1. Clapp is represented by the same counsel as DSN in this action. Counsel is the same for the parties, respectively, in both actions.
2. As noted, Judge Cohen transferred the second-filed action to this judicial district simply because the first-filed case is pending here. See Order dated Nov. 18, 2015, at 5 (Exhibit 5 to Response). See Cadle Co. v. Whataburger of Alice, Inc., 174 F.3d 599, 603 (5th Cir. 1999) (the court with the later-filed action "may refuse to hear it if the issues raised by the cases substantially overlap").
3. 28 U.S.C. § 2201(a) ("In a case of actual controversy within its jurisdiction, . . . any court of the United States, upon the filing of an appropriate pleading, may declare the rights and other legal relations of any interested party seeking such declaration, whether or not further relief is or could be sought.") (emphasis added).

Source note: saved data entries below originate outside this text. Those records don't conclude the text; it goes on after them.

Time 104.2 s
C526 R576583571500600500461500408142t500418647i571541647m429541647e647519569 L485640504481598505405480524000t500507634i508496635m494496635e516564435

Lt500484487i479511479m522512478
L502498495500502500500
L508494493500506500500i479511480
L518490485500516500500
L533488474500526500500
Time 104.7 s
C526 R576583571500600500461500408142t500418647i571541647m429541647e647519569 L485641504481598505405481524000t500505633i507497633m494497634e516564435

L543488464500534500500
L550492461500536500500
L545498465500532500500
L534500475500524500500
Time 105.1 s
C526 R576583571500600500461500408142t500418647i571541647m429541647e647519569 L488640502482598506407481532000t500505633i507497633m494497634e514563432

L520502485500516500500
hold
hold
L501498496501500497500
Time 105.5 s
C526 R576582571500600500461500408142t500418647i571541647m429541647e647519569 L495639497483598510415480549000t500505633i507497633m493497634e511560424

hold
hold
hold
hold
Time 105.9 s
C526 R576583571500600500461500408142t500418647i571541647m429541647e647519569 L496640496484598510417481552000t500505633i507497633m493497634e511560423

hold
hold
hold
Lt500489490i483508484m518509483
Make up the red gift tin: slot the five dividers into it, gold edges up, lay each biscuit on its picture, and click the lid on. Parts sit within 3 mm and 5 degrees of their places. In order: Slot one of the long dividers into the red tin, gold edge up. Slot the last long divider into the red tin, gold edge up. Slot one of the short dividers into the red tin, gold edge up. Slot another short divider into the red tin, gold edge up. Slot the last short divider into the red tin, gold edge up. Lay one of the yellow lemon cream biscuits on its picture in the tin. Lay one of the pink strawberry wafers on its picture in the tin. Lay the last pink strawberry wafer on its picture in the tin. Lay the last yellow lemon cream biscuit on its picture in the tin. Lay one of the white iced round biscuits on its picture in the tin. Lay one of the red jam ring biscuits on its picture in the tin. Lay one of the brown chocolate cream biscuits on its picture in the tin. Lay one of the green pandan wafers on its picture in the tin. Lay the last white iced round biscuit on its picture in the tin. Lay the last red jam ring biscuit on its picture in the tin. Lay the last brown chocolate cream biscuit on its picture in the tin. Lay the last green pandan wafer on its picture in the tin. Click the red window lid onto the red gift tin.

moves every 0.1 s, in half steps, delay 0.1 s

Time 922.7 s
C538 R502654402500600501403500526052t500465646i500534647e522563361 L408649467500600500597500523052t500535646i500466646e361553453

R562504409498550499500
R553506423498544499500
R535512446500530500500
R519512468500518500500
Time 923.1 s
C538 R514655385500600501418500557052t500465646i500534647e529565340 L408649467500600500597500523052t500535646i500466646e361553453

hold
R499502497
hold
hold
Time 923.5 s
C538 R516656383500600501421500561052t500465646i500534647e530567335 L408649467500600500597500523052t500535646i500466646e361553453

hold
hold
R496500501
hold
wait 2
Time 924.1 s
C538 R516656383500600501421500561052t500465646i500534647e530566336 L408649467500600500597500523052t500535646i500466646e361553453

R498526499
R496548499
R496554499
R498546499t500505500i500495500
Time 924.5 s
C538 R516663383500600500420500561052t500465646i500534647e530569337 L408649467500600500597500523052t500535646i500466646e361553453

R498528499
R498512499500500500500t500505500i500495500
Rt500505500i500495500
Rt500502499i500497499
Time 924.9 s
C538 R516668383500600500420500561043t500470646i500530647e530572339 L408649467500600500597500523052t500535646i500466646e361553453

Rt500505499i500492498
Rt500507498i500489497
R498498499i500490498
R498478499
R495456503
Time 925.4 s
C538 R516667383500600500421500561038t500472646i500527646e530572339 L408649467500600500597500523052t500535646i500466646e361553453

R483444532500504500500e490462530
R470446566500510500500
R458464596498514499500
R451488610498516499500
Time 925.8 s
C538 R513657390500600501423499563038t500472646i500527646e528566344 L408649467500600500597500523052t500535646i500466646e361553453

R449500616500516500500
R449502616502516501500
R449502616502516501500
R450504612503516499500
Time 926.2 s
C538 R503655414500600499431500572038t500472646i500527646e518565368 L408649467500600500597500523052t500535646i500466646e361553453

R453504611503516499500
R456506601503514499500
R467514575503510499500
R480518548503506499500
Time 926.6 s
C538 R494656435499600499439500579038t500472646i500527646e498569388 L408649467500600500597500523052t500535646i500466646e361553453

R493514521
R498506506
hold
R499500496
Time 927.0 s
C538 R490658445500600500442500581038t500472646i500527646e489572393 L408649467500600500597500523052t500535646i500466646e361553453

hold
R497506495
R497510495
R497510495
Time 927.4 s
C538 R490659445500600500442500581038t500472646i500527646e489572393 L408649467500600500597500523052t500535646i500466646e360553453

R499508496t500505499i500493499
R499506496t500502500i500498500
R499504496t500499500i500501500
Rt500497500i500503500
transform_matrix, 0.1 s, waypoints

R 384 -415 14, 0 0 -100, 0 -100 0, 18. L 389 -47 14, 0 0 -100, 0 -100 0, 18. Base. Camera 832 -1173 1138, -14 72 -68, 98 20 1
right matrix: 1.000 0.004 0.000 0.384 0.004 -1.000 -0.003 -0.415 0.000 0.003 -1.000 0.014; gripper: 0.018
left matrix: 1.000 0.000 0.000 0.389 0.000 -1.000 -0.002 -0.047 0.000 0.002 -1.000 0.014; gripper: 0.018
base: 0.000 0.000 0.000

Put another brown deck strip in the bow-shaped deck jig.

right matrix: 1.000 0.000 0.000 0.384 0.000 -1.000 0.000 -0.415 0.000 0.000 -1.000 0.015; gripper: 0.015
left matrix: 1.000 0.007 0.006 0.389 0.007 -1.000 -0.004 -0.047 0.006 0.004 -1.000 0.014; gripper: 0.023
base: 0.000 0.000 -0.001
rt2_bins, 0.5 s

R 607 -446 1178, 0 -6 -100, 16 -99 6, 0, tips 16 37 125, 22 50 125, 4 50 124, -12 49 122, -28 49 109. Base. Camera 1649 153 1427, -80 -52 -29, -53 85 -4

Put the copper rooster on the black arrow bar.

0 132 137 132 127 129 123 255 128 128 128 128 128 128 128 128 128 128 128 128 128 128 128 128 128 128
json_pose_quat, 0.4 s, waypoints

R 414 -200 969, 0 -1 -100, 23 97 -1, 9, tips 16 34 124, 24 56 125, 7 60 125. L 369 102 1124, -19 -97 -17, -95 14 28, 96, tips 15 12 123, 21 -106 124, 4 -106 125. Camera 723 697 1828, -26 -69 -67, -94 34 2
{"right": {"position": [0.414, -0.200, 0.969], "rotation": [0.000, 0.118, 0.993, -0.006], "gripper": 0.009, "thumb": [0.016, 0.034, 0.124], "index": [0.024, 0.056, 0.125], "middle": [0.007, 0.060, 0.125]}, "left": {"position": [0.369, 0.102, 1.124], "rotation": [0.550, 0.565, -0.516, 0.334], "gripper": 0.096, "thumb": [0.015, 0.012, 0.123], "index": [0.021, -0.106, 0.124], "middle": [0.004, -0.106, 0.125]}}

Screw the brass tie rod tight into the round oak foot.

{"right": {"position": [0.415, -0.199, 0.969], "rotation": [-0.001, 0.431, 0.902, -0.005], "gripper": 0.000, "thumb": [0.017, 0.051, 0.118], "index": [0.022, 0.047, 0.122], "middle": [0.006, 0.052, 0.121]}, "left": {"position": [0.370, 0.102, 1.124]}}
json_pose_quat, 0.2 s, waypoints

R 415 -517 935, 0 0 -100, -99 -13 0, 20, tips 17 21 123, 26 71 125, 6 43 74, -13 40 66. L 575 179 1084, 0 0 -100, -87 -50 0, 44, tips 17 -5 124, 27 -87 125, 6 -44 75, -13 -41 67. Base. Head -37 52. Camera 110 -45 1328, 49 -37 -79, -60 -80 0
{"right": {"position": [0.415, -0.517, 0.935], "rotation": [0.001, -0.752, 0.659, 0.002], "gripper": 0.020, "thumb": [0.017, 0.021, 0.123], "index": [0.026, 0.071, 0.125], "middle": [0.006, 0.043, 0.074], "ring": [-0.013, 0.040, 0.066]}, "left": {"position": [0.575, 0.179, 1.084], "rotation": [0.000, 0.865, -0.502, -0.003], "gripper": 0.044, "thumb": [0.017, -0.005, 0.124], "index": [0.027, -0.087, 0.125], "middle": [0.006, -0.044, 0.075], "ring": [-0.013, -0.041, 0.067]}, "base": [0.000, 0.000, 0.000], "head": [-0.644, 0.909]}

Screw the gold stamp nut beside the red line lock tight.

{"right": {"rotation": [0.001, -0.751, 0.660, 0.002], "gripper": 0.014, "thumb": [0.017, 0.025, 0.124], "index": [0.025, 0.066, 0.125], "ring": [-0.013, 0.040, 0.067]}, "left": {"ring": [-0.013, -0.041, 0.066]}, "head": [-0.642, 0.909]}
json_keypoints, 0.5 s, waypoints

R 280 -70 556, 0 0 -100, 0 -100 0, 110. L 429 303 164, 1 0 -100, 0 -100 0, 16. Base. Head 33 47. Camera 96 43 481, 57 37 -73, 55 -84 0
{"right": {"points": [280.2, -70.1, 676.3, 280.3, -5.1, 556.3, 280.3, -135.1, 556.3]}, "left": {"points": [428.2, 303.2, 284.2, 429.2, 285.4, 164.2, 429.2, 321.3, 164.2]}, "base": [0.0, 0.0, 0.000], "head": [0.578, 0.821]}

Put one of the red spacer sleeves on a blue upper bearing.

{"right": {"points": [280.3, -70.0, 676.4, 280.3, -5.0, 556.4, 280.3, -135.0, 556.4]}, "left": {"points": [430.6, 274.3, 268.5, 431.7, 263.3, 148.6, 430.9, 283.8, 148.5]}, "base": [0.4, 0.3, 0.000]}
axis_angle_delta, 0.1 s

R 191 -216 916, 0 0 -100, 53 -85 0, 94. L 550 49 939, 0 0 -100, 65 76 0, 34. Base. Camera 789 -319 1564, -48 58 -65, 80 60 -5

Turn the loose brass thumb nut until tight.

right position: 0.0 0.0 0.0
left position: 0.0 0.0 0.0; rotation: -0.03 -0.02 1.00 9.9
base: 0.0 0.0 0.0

4. See and compare Sherwin-Williams, 343 F.3d at 397 ("A proper purpose of § 2201(a) is to allow potential defendants to resolve a dispute without waiting to be sued or until the statute of limitations has expired." (citing Texas Employers' Ins. Assoc. v. Jackson, 862 F.2d 491, 505 (5th Cir. 1988)). See also Am. Univ. Sys. Inc. v. Am. Univ., 858 F.Supp.2d 705, 712 (N.D. Tex. 2012) (declaratory judgment plaintiff was entitled to bring suit rather than "wait to see if [d]efendants ever made good on their threats to sue" after three letters were sent over a period of several months).
5. These same factors are relevant to the "compelling circumstances" inquiry under the first-filed rule. See Multi-Shot, 2010 WL 376373, at *6 (Rosenthal, J.) ("When the first-filed action is the result of a preemptive `race to the courthouse,' a court may allow a later-filed case to proceed in place of the first-filed action.").
6. DSN argues that Hi-Tech had "no right to choose a forum" on September 12, 2015, when DSN's first-filed case was filed, because Hi-Tech lacked standing until September 24, 2015, when Wheat (Hi-Tech's president) assigned the mark to the company. This fact is immaterial to the Court's analysis.
7. This Court does not reach Hi-Tech's alternate request for transfer of venue to the Northern District of Georgia. On the current record, however, the motion appears weighty, given the deference due to Plaintiff Hi-Tech's choice of forum, the Georgia court's greater familiarity with Georgia state law, and Georgia's local interest in enforcing its laws.